Arrays as Function Parameters
When an array is passed to a function, the entire array is not copied -- only the address of the first element is passed. This means the function cannot determine the array length using sizeof; the length must be passed as a separate parameter.
void print_array(int arr[], int len) {
int i;
for (i = 0; i < len; i++) {
printf("%d ", arr[i]);
}
printf("\n");
}
The parameter int arr[] is equivalent to int *arr, which reflects the "decay" to a pointer. Modifying array elements inside the function affects the original array because both operate on the same memory.
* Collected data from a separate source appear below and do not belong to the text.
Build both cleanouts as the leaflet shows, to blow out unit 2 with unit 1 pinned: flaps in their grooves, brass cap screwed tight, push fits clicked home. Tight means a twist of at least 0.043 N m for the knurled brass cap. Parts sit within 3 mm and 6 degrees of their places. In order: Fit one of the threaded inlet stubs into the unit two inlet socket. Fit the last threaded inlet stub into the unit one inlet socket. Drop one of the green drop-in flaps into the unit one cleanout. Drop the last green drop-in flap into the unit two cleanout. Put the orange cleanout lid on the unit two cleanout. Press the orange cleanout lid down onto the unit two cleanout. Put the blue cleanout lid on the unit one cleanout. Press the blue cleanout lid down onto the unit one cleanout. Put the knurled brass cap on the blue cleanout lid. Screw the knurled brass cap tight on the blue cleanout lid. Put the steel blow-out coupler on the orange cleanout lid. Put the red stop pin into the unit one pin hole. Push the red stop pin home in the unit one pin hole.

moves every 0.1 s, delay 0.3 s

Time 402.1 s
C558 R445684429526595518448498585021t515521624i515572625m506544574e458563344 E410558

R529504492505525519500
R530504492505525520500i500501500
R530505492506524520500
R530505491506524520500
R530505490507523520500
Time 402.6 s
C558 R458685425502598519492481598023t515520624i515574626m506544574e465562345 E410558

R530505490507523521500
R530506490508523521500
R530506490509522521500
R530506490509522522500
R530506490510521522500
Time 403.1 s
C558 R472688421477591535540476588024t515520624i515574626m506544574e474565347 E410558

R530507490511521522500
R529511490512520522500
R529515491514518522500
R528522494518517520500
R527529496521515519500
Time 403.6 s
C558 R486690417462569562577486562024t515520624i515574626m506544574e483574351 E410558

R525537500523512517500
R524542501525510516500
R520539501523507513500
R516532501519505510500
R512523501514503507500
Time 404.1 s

void double_values(int arr[], int len) {
int i;
for (i = 0; i < len; i++) {
arr[i] *= 2;
}
}
int main(void) {
int data[] = {1, 2, 3, 4, 5};
double_values(data, 5);
return 0;
}
After the call, data contains {2, 4, 6, 8, 10}.
Two-Dimensional Arrays
A two-dimensional array can be thought of as an "array of arrays", commonly used to represent matrices or tabular data.
int matrix[3][4];
This defines a 3-row, 4-column two-dimensional array. Initialization can be grouped by row:
int matrix[3][4] = {
{1, 2, 3, 4},
{5, 6, 7, 8},
{9, 10, 11, 12}
};
It can also be written flat -- the effect is the same:
int matrix[3][4] = {1, 2, 3, 4, 5, 6, 7, 8, 9, 10, 11, 12};
Access elements using two subscripts:
int val = matrix[1][2];
matrix[0][0] = 100;
Traversing a two-dimensional array requires a double loop:
int i, j;
for (i = 0; i < 3; i++) {
for (j = 0; j < 4; j++) {
printf("%4d", matrix[i][j]);
}
printf("\n");
}
When initializing, you can omit the row count but not the column count:
int m[][4] = {
{1, 2, 3, 4},
{5, 6, 7, 8}
};
The compiler infers 2 rows from the initializer data.
Example
Calculate the average score across 4 subjects for 3 students:
#include <stdio.h>
void student_avg(double grades[][4], int rows) {
int i, j;
for (i = 0; i < rows; i++) {
double sum = 0;
for (j = 0; j < 4; j++) {
sum += grades[i][j];
}
printf("Student%d Average: %.1f\n", i + 1, sum / 4);
}
}
int main(void) {
double grades[3][4] = {
{85.0, 90.0, 78.0, 92.0},
{70.0, 65.0, 80.0, 75.0},
{95.0, 88.0, 92.0, 97.0}
};
student_avg(grades, 3);
return 0;
}
Student1 Average: 86.2
Student2 Average: 72.5
Student3 Average: 93.0
❓ FAQ
sizeof(arr) be used inside a function to find the element count?sizeof gives the pointer size (4 or 8 bytes), not the total array size.📖 Summary
- Arrays are contiguous storage of same-type elements, with subscripts starting from 0
- The length can be omitted during initialization; partial initialization fills remaining elements with 0
- C does not perform bounds checking -- the programmer must ensure subscripts are valid
- Arrays decay to pointers when passed to functions; the length must be passed separately
- Two-dimensional arrays are stored row by row; the column count must be specified in function parameters
📝 Exercises
- Write a program that reads 10 integers into an array, then prints all elements in reverse order.
- Write a function that receives an integer array and its length, and returns the index of the maximum value.
- Define a 4x4 integer matrix, initialize it, and calculate the sum of both diagonals.